How not to estimate an elasticity

The Cato Institute’s Randal O’Toole claims to debunk a recent paper suggesting a “fundamental of road congestion”.

In support of the induced-demand claim, Mann cites research by economists Matthew Turner of the University of Toronto and Gilles Duranton of the University of Pennsylvania. “We found that there’s this perfect one-to-one relationship,” Mann quotes Turner as saying. Mann describes this relationship as, “If a city had increased its road capacity by 10 percent between 1980 and 1990, then the amount of driving in that city went up by 10 percent. If the amount of roads in the same city then went up by 11 percent between 1990 and 2000, the total number of miles driven also went up by 11 percent. It’s like the two figures were moving in perfect lockstep, changing at the same exact rate.” If this were true, then building more roads doesn’t make traffic worse, as the Wired headline claims; it just won’t make it any better.

However, this is simply not true. Nor is it what Duranton & Turner’s paper actually said. The paper compared daily kilometers of interstate highway driving with lane kilometers of interstates in the urbanized portions of 228 metropolitan areas. In the average metropolitan area, it found that between 1983 and 1993 lane miles grew by 32 percent while driving grew by 77 percent. Between 1993 and 2003, lane miles grew by 18 percent, and driving grew by 46 percent.

That’s hardly a “perfect one-to-one relationship.”

The paper also calculated the elasticities of driving in relationship to lane kilometers. An elasticity of 2 would mean a 10 percent increase in lane miles would correspond with a 20 percent growth in driving; an elasticity of 1 would mean that lane miles and driving would track closely together. The paper found that elasticities were very close to 1 with standard errors of around 0.05. Even though this is contradicted by the previously cited data showing that driving grew much faster than lane miles, this is the source of Turner’s “perfect one-to-one relationship.”

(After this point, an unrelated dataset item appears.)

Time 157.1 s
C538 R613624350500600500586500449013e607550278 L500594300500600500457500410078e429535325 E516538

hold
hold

My prior belief is that results published in the American Economic Review are unlikely to be debunked by a couple of paragraphs in a blog post. In this case, it’s fairly straightforward to explain why the average growth rates of lane kilometers and vehicle-kilometers traveled are not informative about the elasticity.

The lane-kilometer elasticity of VKT describes how changes in VKT relate to changes in lane kilometers. O’Toole tries to say something about this relationship by noting the average value of each. But describing the average growth rates does not say whether cities that experienced faster growth in lane kilometers also experienced faster growth in vehicle-kilometers traveled. It’s entirely possible for both averages to be positive and the elasticity relating them to be negative! Here are a few lines of Stata code to generate an example in which the averages are 32% and 77%, while the elasticity is -1.

clear
set obs 228
gen delta_lane = .32 + rnormal(0,.2)
gen delta_VKT = (.77 +.32) - delta_lane + rnormal(0,.2)
twoway (scatter delta_VKT delta_lane) (lfit delta_VKT delta_lane), graphregion(color(white))

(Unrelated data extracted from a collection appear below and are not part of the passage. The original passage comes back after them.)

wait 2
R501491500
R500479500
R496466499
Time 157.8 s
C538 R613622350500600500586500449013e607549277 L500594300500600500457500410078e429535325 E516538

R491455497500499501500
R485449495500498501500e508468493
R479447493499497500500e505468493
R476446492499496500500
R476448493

That yields a figure like this:

otoole1

Having made this econometric point, one can grab the data used in the Duranton and Turner paper to  note the average values and appropriately estimate the elasticity, revealing no contradiction whatsoever between these two moments.

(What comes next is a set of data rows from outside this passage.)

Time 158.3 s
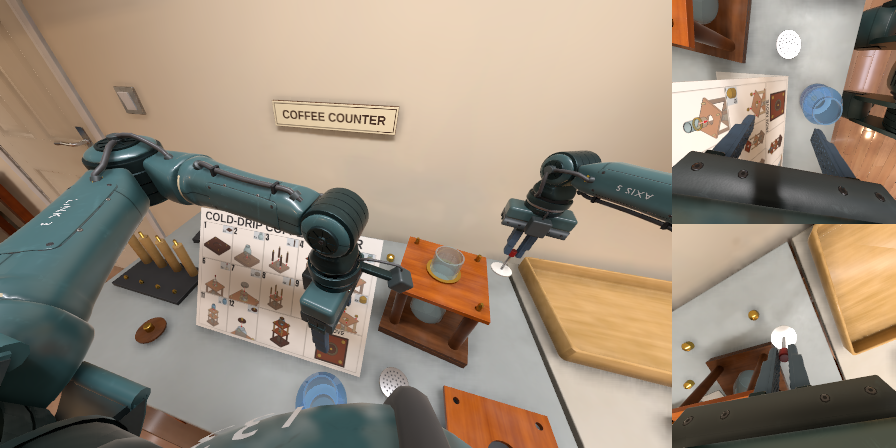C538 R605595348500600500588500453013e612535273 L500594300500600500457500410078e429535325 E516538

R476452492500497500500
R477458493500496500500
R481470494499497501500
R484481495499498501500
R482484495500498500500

use "Duranton_Turner_AER_2010.dta", clear
gen delta_VKT = log(vmt_IHU_93) - log(vmt_IHU_83)
gen delta_lane = log(ln_km_IHU_93) - log(ln_km_IHU_83)
summ delta*
reg delta_VKT delta_lane
twoway (scatter delta_VKT delta_lane) (lfit delta_VKT delta_lane), graphregion(color(white))

otoole2

Across MSAs, the average VKT change was a 61 log-point increase, while the average lane kilometers change was a 25 log-point increase. That’s a ratio greater than two, but the estimated elasticity is 0.955. Hence Matt saying that he and Gilles found a one-to-one relationship. Their paper deals with various types of roads and instrumenting to infer the causal relationship, but I don’t need to describe those issues here. I’ve written enough to demonstrate why O’Toole’s blog post does not debunk the Duranton-Turner findings.